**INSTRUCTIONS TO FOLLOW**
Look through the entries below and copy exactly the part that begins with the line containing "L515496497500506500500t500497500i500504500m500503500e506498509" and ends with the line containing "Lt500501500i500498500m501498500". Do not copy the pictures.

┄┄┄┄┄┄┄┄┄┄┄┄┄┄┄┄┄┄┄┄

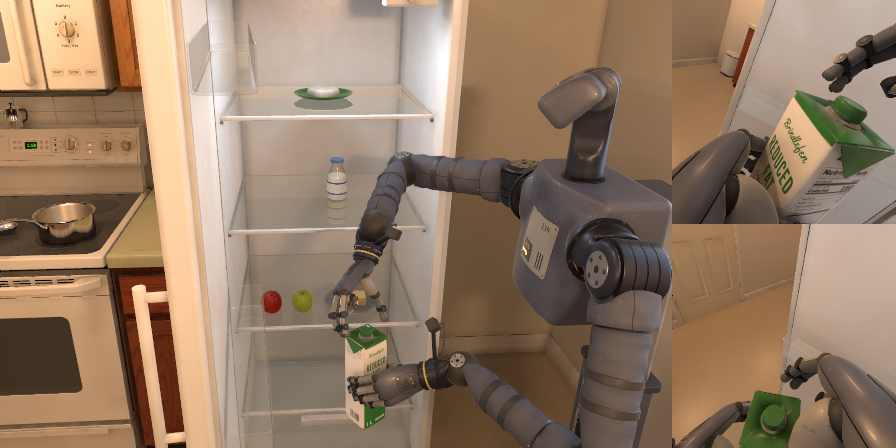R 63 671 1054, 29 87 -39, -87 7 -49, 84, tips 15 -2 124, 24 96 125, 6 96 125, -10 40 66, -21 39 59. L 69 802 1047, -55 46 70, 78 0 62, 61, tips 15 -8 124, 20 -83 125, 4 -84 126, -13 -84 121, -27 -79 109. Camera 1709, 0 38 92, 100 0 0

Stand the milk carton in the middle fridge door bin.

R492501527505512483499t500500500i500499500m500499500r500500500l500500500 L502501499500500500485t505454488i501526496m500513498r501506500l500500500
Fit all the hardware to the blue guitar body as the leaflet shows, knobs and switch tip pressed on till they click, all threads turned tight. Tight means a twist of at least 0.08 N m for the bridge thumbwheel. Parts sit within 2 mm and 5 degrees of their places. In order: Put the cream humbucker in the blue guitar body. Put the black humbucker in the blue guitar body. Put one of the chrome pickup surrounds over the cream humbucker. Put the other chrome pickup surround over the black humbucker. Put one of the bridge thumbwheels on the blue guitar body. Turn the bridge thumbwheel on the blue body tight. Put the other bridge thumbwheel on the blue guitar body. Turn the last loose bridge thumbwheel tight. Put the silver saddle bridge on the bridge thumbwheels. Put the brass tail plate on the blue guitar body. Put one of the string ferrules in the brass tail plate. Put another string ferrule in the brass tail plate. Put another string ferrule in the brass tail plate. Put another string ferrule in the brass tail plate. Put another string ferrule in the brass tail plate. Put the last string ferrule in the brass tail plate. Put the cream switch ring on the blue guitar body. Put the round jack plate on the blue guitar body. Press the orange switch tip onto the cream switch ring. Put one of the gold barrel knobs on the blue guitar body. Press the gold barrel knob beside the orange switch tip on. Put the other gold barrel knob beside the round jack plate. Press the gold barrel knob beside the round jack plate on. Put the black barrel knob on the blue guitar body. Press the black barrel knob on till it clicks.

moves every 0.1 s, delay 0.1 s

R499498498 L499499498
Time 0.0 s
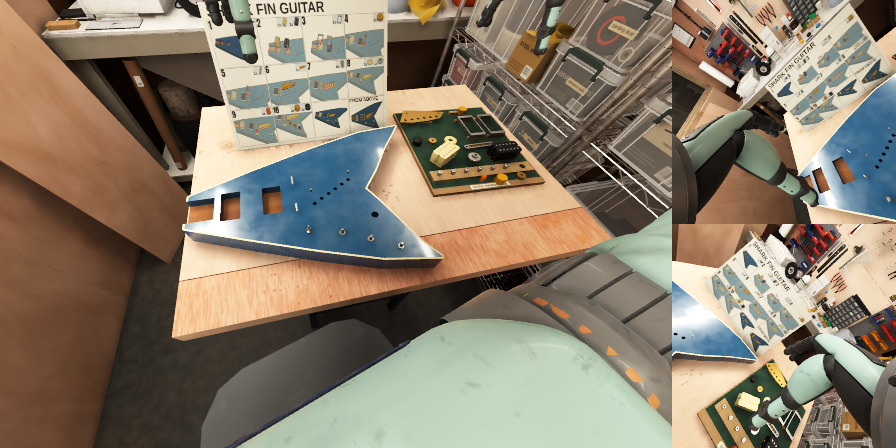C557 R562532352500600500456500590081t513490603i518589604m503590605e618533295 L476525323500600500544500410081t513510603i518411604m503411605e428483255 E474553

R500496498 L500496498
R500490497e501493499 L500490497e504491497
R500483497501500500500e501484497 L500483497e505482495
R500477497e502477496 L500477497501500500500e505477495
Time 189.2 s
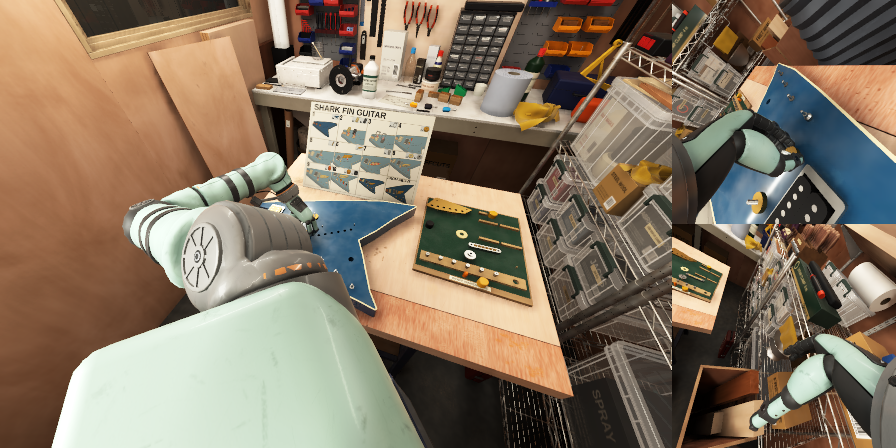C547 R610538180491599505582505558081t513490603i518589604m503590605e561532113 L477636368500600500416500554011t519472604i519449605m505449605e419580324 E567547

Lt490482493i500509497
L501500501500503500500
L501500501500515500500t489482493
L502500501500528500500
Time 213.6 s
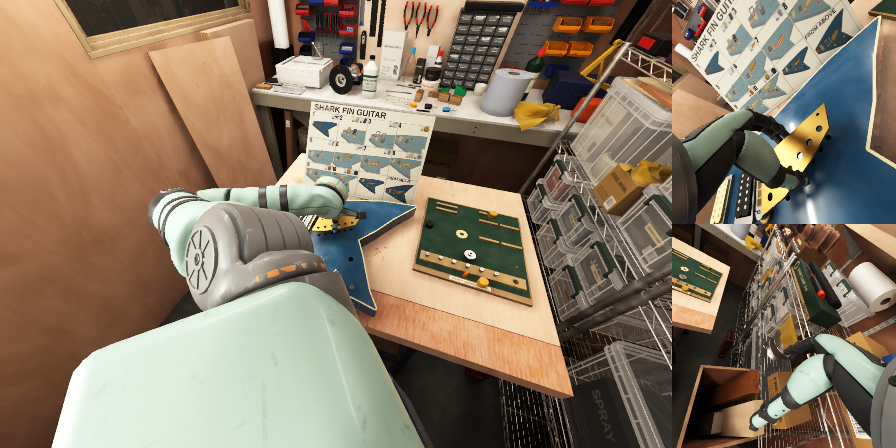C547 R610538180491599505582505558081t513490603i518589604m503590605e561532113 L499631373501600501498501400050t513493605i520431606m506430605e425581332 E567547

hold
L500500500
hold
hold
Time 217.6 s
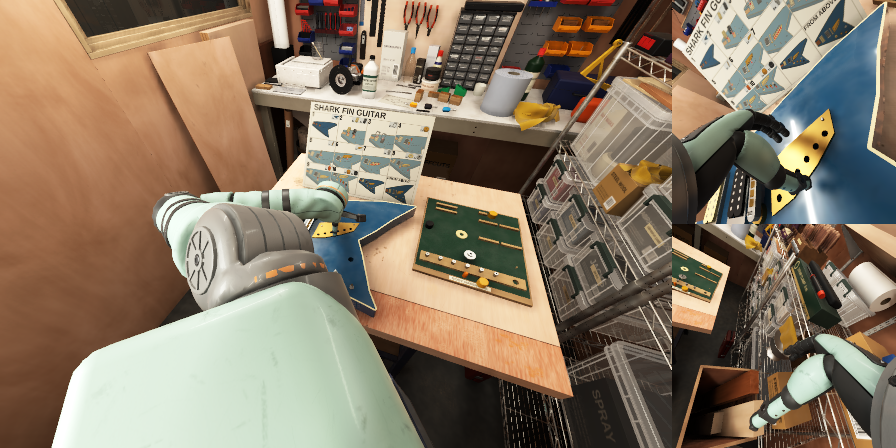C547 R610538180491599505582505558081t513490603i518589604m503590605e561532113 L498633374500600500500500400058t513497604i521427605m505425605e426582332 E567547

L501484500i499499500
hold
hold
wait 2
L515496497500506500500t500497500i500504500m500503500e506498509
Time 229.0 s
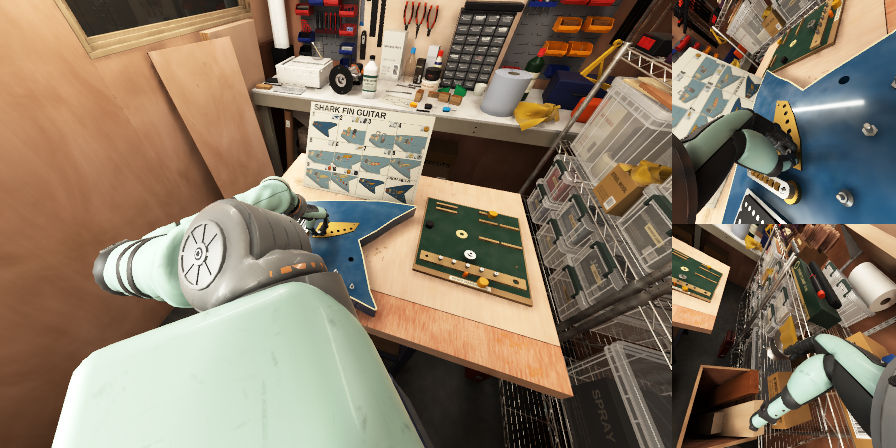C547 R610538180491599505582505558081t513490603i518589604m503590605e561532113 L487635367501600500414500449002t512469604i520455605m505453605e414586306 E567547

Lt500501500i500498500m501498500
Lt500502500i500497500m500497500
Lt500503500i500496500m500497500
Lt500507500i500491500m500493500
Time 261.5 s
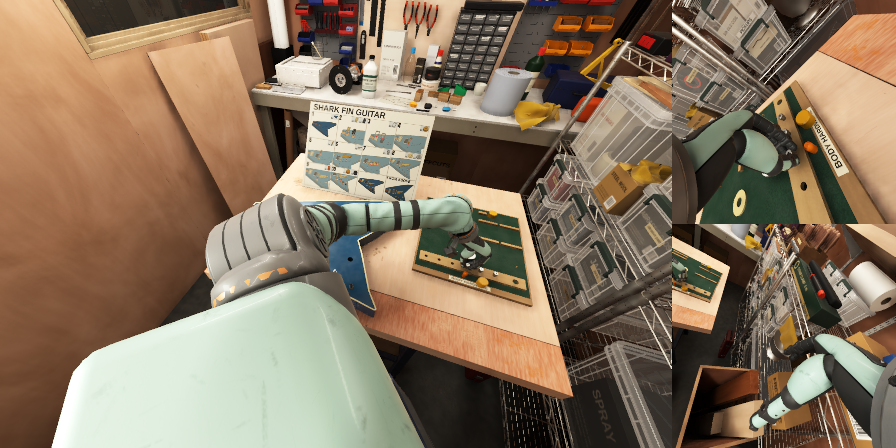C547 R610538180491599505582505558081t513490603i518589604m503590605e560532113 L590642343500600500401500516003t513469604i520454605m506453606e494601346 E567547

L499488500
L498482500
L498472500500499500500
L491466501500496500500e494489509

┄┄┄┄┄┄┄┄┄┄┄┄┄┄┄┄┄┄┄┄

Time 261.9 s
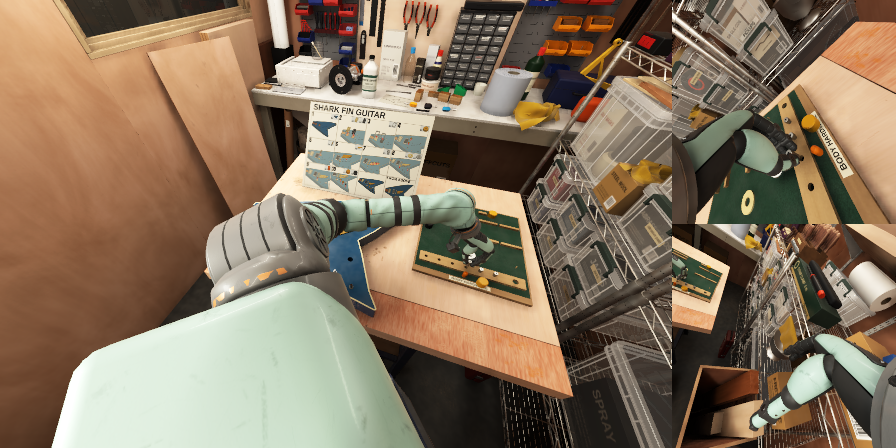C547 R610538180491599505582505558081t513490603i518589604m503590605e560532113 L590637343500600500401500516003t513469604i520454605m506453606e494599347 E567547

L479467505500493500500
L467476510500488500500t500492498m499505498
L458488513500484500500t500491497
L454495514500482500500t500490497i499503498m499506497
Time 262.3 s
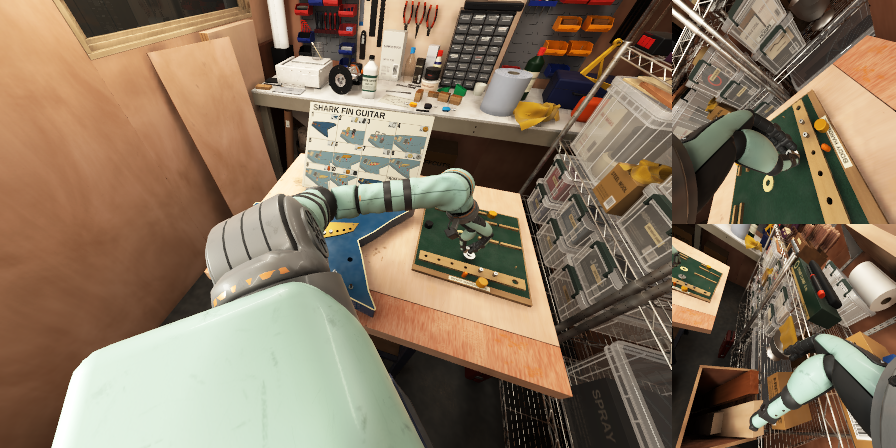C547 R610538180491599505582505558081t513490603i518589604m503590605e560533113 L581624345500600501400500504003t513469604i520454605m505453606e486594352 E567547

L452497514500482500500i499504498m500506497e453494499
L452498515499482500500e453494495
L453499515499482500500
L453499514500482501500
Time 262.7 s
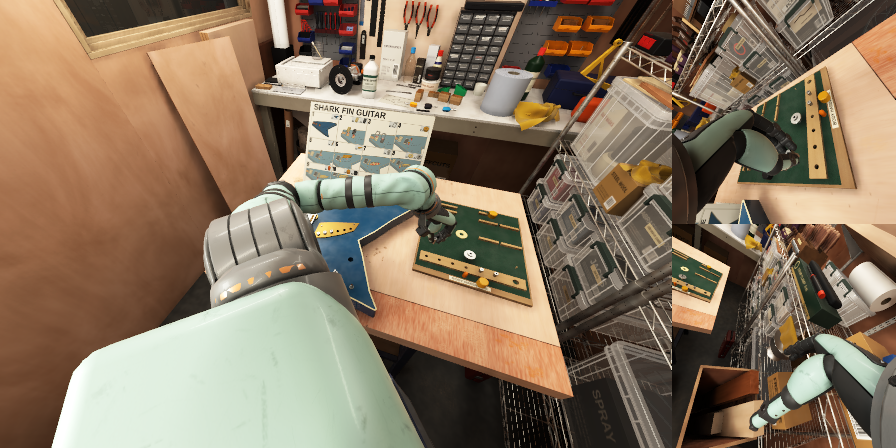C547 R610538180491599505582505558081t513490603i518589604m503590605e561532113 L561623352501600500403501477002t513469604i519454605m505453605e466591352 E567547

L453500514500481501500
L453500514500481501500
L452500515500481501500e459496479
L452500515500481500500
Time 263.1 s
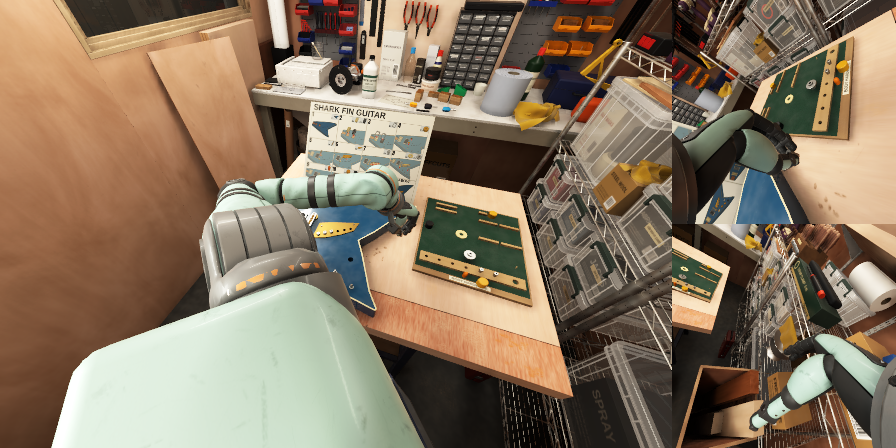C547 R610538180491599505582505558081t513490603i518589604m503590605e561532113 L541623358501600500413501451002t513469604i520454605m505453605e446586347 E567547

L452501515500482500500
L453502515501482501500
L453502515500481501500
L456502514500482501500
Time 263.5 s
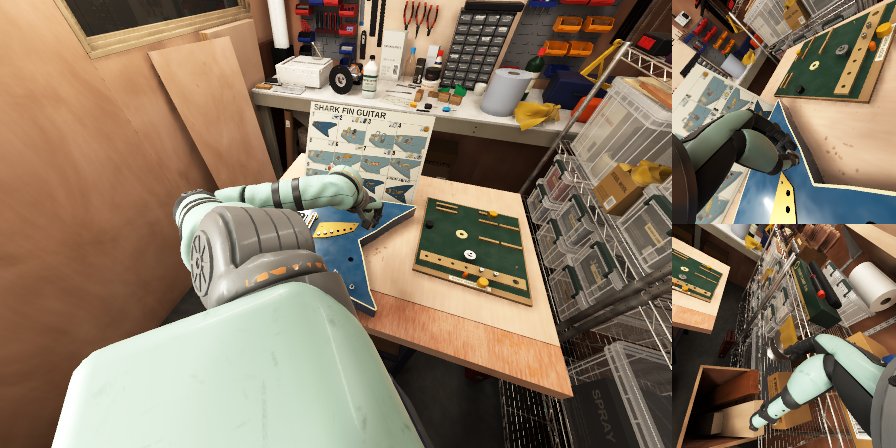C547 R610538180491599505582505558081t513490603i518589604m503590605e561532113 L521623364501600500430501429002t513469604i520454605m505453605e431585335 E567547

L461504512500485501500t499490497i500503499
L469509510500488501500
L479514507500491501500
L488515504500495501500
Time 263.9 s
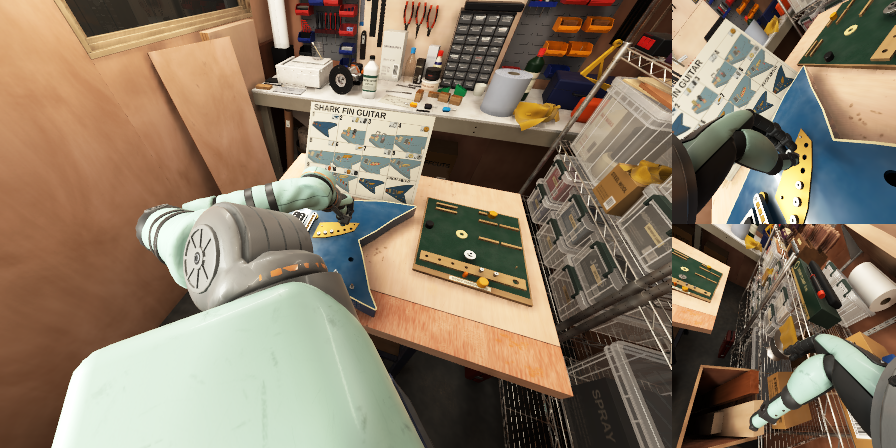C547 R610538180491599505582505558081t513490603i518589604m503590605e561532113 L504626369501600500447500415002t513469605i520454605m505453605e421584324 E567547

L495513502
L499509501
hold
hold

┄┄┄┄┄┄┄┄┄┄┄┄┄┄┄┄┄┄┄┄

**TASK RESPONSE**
L515496497500506500500t500497500i500504500m500503500e506498509
Time 229.0 s
C547 R610538180491599505582505558081t513490603i518589604m503590605e561532113 L487635367501600500414500449002t512469604i520455605m505453605e414586306 E567547

Lt500501500i500498500m501498500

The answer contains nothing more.